Still, even with the with the 18650B, an 85kWh pack becomes a 92kWh pack, while the 60 becomes a 65. Not bad.
@BrianH, those 4.0Ah batteries have silicon-based anode, and silicon is heavier than carbon. Volumetric energy density increases, but gravimetric decreases. At least for this first generation of silicon-based anode batteries.
@danielccc, I too think that this is not in production, however it has been mentioned in their webpage for about two years now, so it is a bit weird that it isn't in production yet. Maybe it has some serious flaw in it (like very poor cycle durability).
So, with the 18650B cells, as from 2014 we could be buying a Tesla Model X with a 92 kWh battery pack (instead of the 85 kWh battery pack), or a Tesla Model X with a 65 kWh battery pack (instead of the 60 kWh battery pack). Is that correct?
@Benz: That is correct if they keep the same size skateboard. They could also make it a little bigger for the X, which would allow more batteries.
If I were them, and unfortunately (for me) I am not, I would use the same skateboard for all S platform vehicles, which includes the X, for the sake of part commonality.
BUT, this would mean the X would always have less range at highway speeds, since it has higher drag. I think it's reasonable that the S would be the higher performing model, though.

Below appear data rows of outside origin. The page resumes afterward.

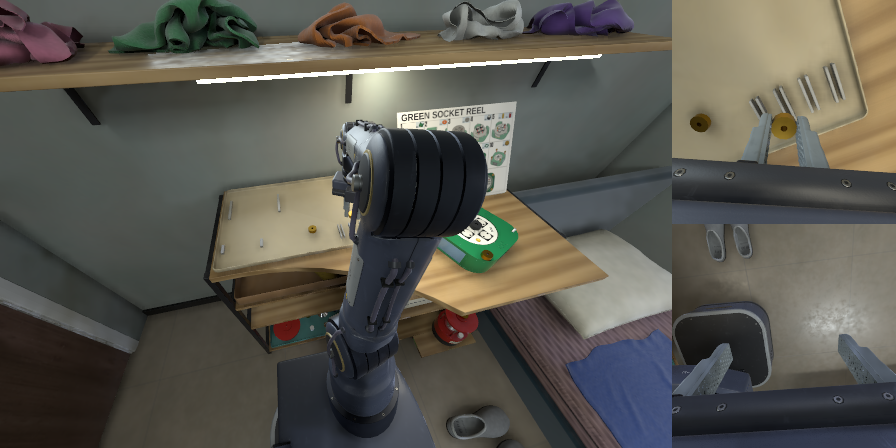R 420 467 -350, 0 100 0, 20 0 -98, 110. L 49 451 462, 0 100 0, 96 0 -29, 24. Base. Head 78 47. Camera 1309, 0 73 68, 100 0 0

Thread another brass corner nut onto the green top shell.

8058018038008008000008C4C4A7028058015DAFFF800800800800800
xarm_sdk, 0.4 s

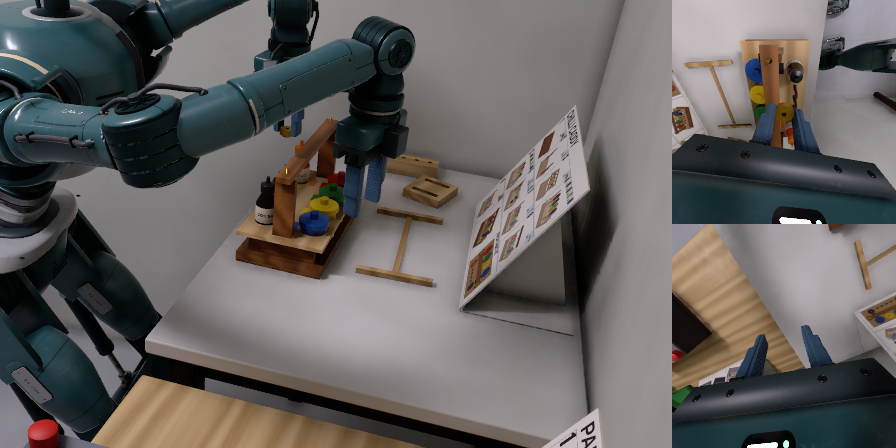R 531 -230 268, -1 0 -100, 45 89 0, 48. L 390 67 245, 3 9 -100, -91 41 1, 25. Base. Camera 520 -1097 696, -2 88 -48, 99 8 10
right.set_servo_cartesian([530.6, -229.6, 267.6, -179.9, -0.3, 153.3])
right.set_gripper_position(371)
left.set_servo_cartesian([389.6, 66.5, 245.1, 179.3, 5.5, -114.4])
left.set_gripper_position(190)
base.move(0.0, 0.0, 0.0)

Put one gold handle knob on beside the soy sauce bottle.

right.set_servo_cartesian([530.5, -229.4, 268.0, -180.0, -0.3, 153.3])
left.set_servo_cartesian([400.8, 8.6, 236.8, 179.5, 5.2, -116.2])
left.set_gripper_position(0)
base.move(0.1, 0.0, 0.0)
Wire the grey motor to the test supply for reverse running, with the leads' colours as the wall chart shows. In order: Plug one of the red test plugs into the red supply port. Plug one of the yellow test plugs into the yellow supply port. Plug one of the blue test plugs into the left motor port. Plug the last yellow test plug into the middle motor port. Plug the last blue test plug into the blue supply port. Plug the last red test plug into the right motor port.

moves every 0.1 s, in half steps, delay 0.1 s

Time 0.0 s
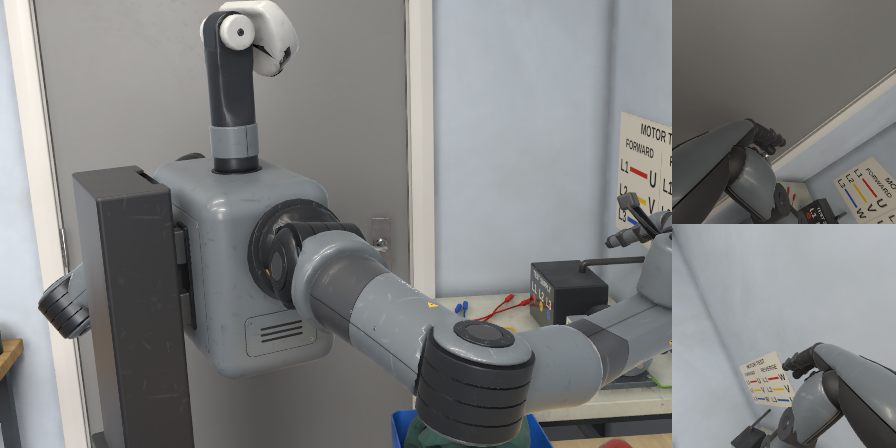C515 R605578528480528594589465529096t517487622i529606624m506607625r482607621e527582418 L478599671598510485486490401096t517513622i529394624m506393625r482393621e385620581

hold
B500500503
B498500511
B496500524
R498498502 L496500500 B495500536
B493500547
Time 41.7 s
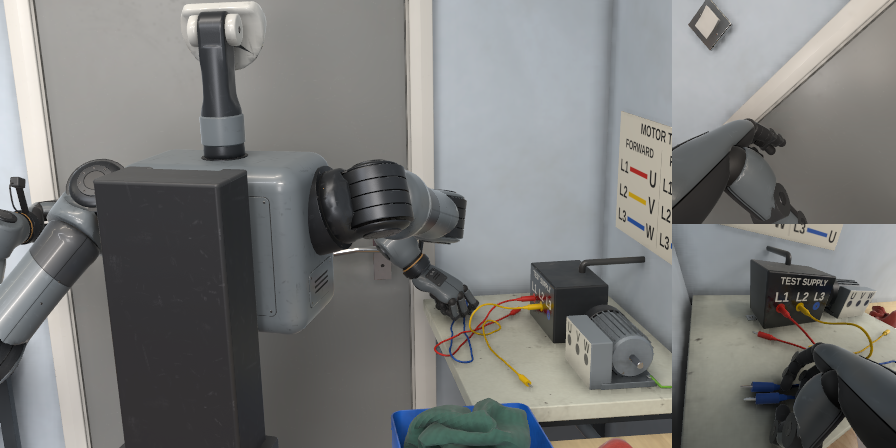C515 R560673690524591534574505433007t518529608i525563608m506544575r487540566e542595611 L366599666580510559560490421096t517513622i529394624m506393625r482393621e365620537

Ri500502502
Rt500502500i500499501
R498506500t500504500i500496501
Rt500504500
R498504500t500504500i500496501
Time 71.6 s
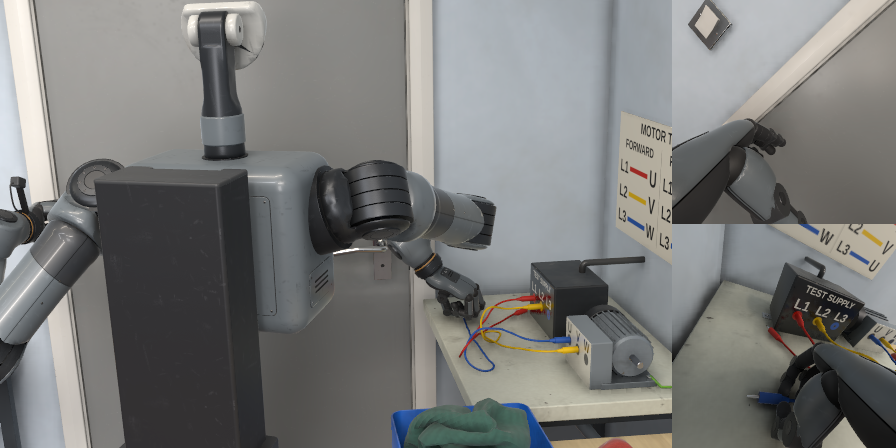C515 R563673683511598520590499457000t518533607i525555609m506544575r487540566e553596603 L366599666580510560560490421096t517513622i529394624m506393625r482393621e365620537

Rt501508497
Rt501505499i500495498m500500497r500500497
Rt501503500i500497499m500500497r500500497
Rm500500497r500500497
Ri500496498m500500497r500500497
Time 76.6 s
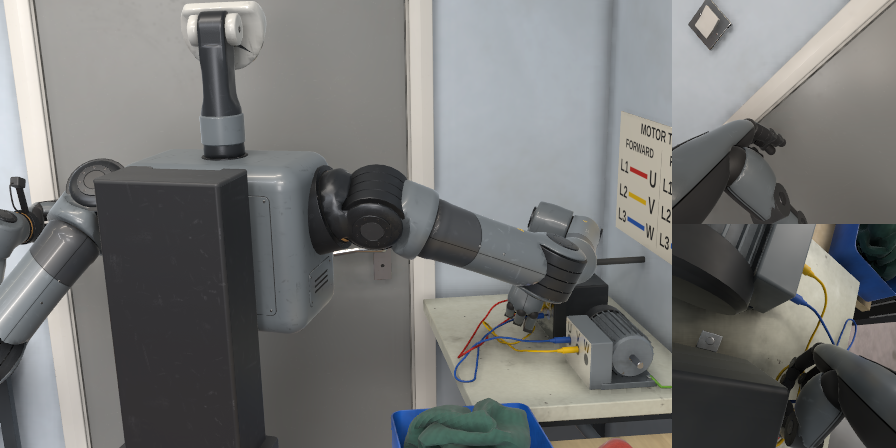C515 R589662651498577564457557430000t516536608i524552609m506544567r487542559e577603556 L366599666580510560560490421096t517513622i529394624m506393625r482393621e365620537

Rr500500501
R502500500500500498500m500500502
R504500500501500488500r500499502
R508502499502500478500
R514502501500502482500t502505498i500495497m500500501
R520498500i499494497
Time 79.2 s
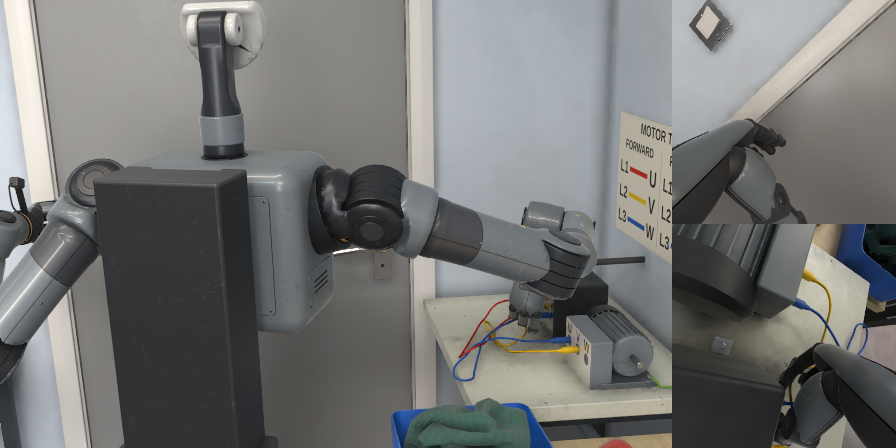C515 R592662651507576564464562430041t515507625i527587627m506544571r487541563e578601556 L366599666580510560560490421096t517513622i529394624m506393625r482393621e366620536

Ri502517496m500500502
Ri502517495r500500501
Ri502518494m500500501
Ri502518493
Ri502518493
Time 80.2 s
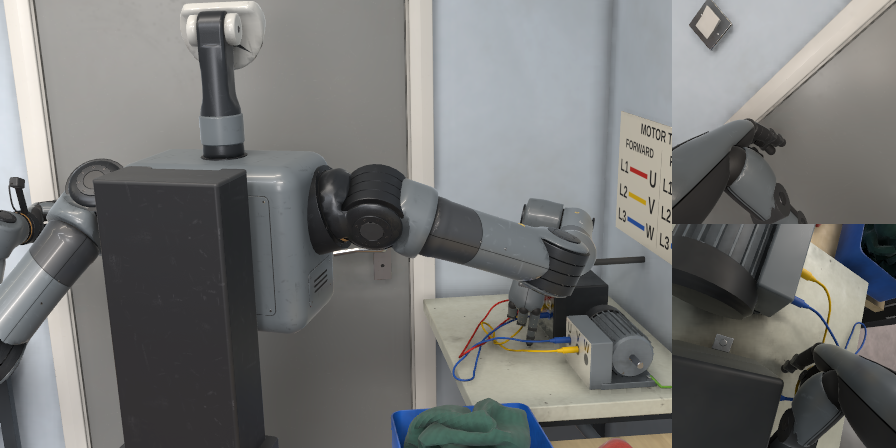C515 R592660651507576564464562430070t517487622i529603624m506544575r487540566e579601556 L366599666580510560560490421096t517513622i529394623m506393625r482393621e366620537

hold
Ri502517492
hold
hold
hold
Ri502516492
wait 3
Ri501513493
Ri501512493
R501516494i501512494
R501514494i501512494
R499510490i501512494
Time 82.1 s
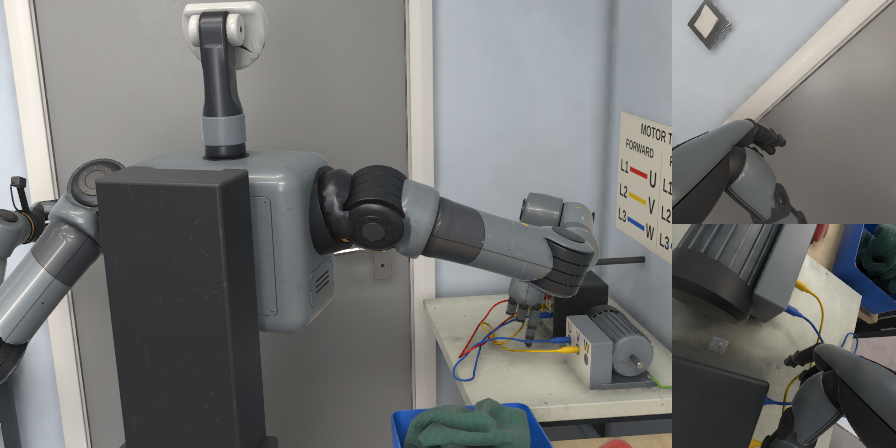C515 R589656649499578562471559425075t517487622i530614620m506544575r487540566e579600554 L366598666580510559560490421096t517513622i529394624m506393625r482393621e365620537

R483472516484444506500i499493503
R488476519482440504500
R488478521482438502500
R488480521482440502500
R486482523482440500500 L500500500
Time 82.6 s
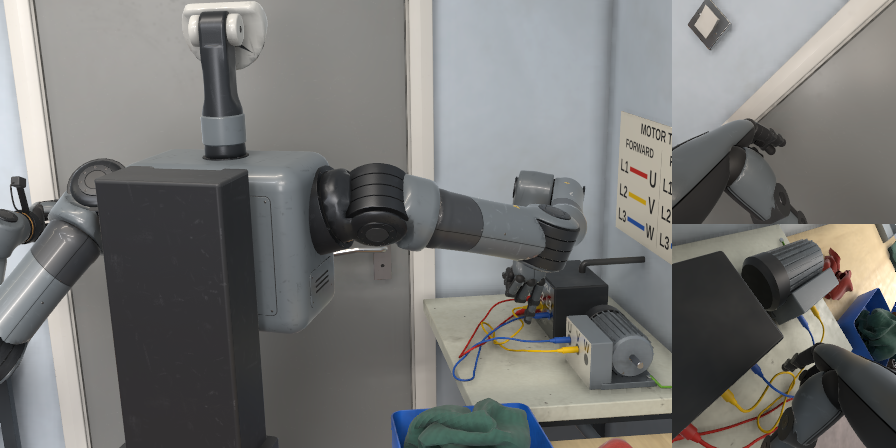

@Timo: They mentioned it in their webpage two years ago but if you read the press release it clearly states production is to start in 2013 for the 4.0Ah battery, while production did start more or less on schedule in 2012 for the 18650B.
This is logical from marketing and production perspectives. From marketing, you don't want to blowout all your improvements at once. It's better to roll out a little bit every year. From production, the 4.0Ah battery replaces carbon with silicon and I would guess that the manufacturing line needed upgrades to support that, and a careful ramp to insure quality and yield. There is a ton of work involved in doing that.
The success of Tesla Motors is partly based on the fact that Panasonic is constantly developing their batteries (and increasing the capacity of their batteries) as well. Every year there seems to be an improvement of 8% or 9%. I heard Elon Musk say that at the Oxford Martin School, when he was invited there to talk about the future of Energy and Transport.
That would mean that Tesla Motors could have a Model X on offer that would have a 200 kWh battery pack between the wheels in the year 2023? Offcourse there will be many other improvements by then, but let's stick to the capacity of the battery pack (in this thread).
Just imagine what the range would be on a fully charged battery?
"Lithium technology is advancing rapidly. Old technology cells aren't good enough to make cutting edge electric cars. The lithium cells in Tesla's Model S store twice the energy (W-hr/kg) of old technology LVP-65 cells in the Boeing battery and more than the cells used in the Volt, Fisker, Coda, LEAF, or iMev. Nano-structured manganese cathodes, silicon anodes and better electrolytes will double performance compared to the Model S cells by 2016. After that sulfur cathodes, tin anodes and other new materials are in the pipeline to increase cell performance even further. Having the best cells, is one reason Tesla cars out range and out perform competitors. By choosing commodity lithium cells, Tesla gains earliest access to developed, field tested cells with the latest technology and best performance."
"Tesla's competitors have followed the 'value engineering' ethos of the car industry, choosing specialty automotive lithium cells over commodity cells. This approach may end up exposing these companies to unforeseen safety issues, and perhaps as important may leave them one-step-behind in battery technology and vehicle performance."
Tesla is on the right track heading for a bright future.